OTD
03-20-2006, 06:51 AM
I prayed for years for a woman who shared my faith, my energy, my likes and dislikes, my morals and ethics. For someone who loved kids, was smart, fit, and had a great sense of humor. But above all, someone who had a heart as great, if not greater, for the Lord as I do. Last year, after 5 years of prayer, He answered. EVERY SINGLE point in one wonderful, beautiful, incredible woman. I had found my soulmate, the one person who God created that was absolutely perfect for me in every way. I had found the person I wanted, and was so absolutely sure I would spend the rest of my life here on earth, and in eternity, with. Happiness beyond happiness, joy beyond joy. I had a purpose, a reason to live.

I also prayed that he would safeguard our love until we could be permanently together and, that if it wasn't in His will that we were to be married, that it would be her decision, that she would not be the one hurt and that He would freeze my heart back up, solid, cold, never to love again.

This morning, I found out He had answered another prayer. I am again alone. This was the last chance I was going to take. I will never pray for myself again, because this was a once in a lifetime answer. Don't pray for me for love, because I have to be willing to take the chance again and I never EVER will. I know this had to be a horrible decision for her to make, she needs/deserves all your prayers.

Why did God let me taste such complete true incredible love and then take it away?
For me, it would have been far better never to have loved like that then to have lost it.

Now, I'm just sitting back...waiting to die, one day at a time. i have no doubt i have done numerous things in my past to warrant this. He always punishes justly.

skynes
03-20-2006, 07:56 AM
uhhh.... okay?

PinkGoo
03-20-2006, 08:09 AM
never mind. i'm sure i deserve what happened.
WHAT? Why did you delete all of that? I read it.

You need to put it back up, Scott.

drumchick101
03-20-2006, 11:17 AM
I am in no place to tell you that it will be okay, and in absolutly no place to tell you that I even begin to understand.
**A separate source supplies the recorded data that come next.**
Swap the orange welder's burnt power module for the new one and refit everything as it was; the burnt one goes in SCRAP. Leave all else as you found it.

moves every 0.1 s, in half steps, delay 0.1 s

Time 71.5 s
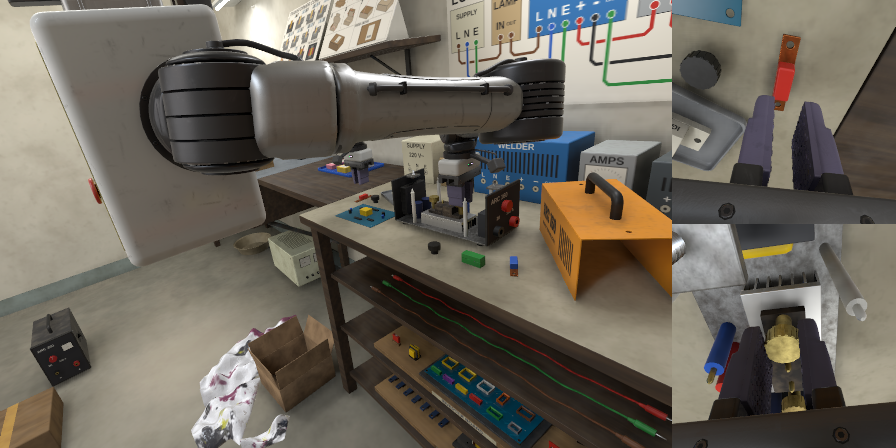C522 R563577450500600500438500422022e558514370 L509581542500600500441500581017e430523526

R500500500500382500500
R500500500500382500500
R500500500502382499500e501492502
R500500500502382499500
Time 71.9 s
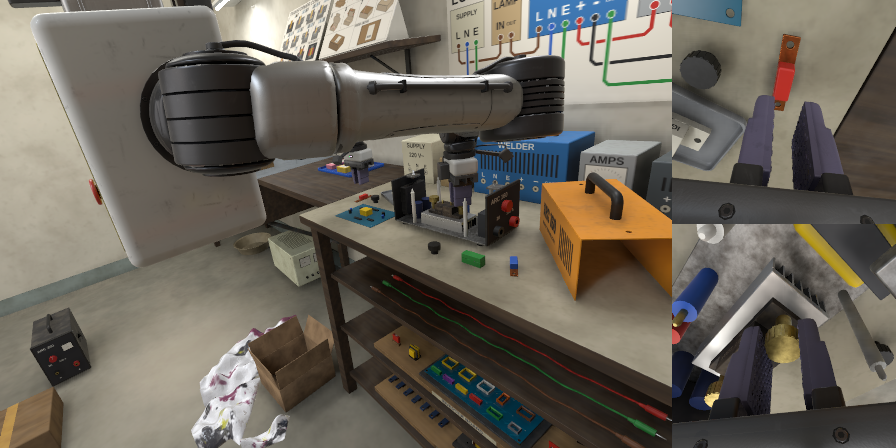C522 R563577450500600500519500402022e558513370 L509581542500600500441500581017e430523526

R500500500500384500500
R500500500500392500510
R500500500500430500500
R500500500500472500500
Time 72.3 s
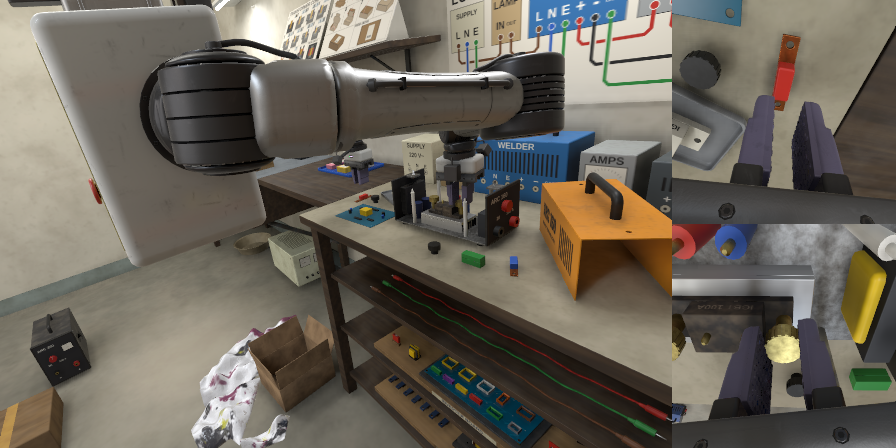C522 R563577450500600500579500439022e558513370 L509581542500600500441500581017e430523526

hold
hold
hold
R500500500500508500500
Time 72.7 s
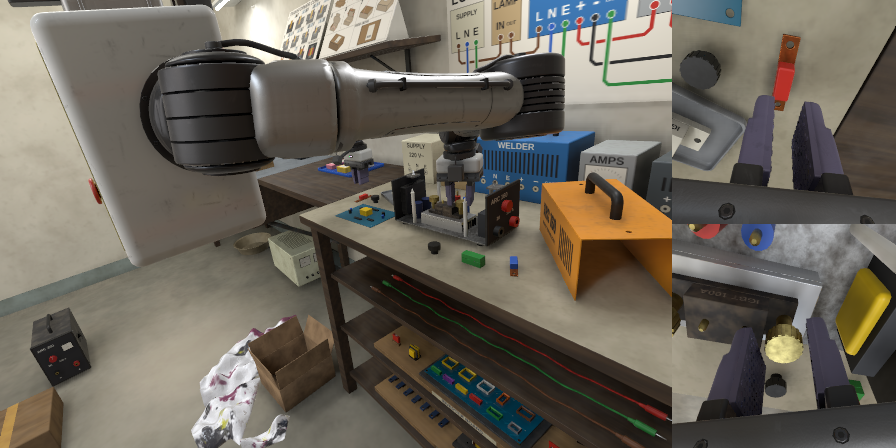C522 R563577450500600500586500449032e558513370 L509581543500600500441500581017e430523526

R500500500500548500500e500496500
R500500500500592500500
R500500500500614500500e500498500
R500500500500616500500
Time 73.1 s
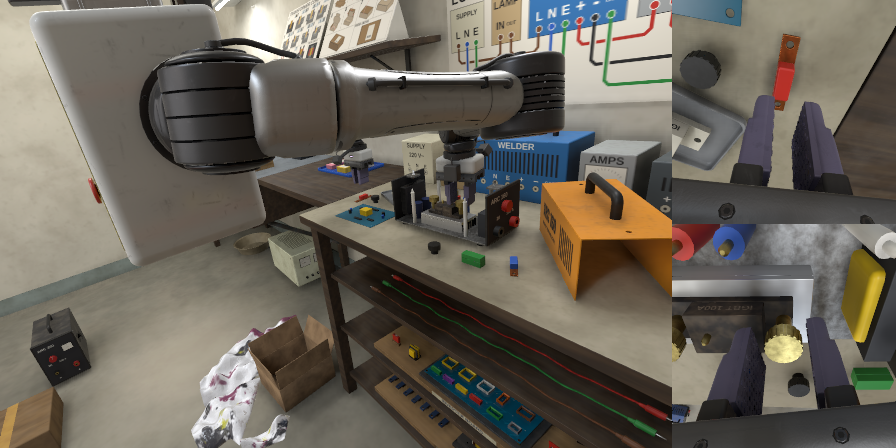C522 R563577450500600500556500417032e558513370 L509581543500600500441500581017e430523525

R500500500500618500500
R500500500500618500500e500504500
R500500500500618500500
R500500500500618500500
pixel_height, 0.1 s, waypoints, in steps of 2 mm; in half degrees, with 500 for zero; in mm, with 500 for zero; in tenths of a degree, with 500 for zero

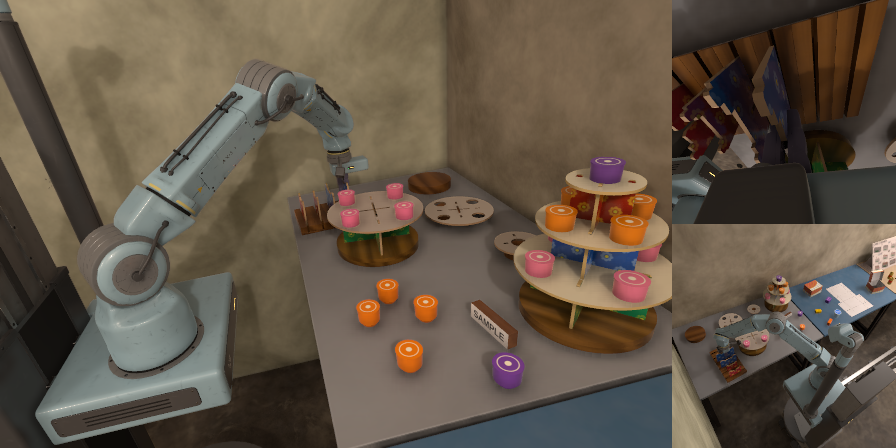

I have never loved, nor have I lost...I'm just a silly 17 year old girl. It really kills me not to put somthing that will encourage you, but I don't feel that my efforts will be credible. Know that my heart goes out to you and I am praying for God's will in your life.

><sarah><

skynes
03-20-2006, 11:25 AM
i have no doubt i have done numerous things in my past to warrant this. He always punishes justly.

And he also forgives mercifully. when you accepted Christ the 'numerous things' were wiped out of history. What you endure today is NOT because you deserve it or as punishment for what you've done, but the painful effect of living in a screwed up world.

disciple
03-20-2006, 01:28 PM
I know my situation is a lot different, but I found that when my ex- dumped me, after I was lauding about how perfect a fit she was for me, that she wasn't the right one for me. I just gullibly let her fool me.

But yeah, I was quite sour about the breakup for a couple months after the fact. I was much like you are now.